An solution similar to that for <l> is one possibility.


5) Liturgical notes

USFM supports a \lit element that specifically marks liturgical notes. 
Adding a "liturgical" value to osisNotes seems the obvious solution.


6) Verse numbers in notes

Similar to the problem of unbalanced quotes, <note> elements may include 
verse numbers (likely in embedded <catchWord> or <rdg> elements).  These 
should not be marked by <verse> since they do not mark actual verses in 
the text.

The best solution we came up with was: <seg type="verseNumber">1</seg>

A very yucky solution, that assumes all verse numbers are rendered as 
superscript, would be: <hi type="super">1</seg>.


7) Identification of deutero-canonical material

USFM provides \dc, \fdc, and \xdc for marking deutero-canonical 
material, notes related to deutero-canonicals, and cross-references to 
deutero-canonical books respectively.

In most of these cases, <seg type="deuterocanonical">...</seg>, would be 
a good solution.  Identifying deutero-canonical books/sections might 
require a new <div> type.

The canonical value would not be sufficient to handle all of these cases 
since, whether it refers to proto-canonical or deutero-canonical 
material, a note is always not canonical.


8) Study notes types

The USFM manual's material on study notes is still under development, 
but, as it stands, currently has an element for study notes, which 
themselves specify a type of study notes.

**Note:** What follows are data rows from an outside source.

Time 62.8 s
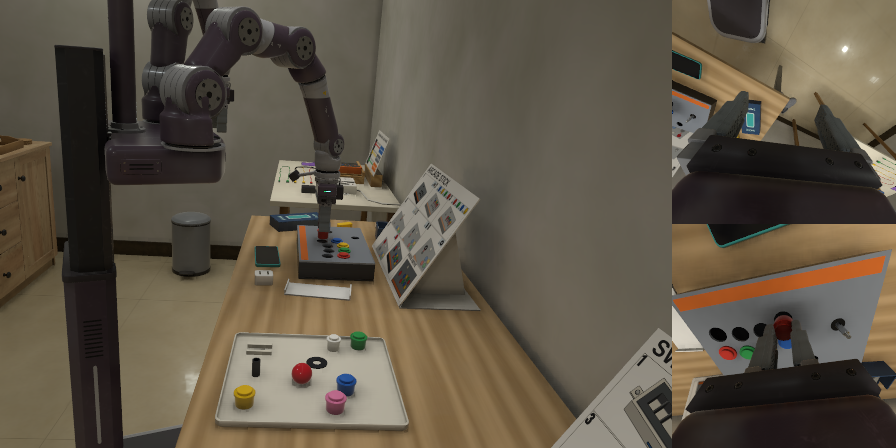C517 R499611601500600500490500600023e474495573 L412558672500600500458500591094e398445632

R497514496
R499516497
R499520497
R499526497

The types that it names are: history, glossary, & textual criticism. 
These could be handled either by new note types or note subTypes for the 
study type.


9) Sidebars

USFM provides an element for identifying material that will appear in a 
sidebar.  <div type="sidebar"> would be the obvious solution, but that 
is rather presentation-oriented.  Another solution would be to force 
users to decide what types of material they are presenting in sidebars 
(e.g. background notes) and to indicate that.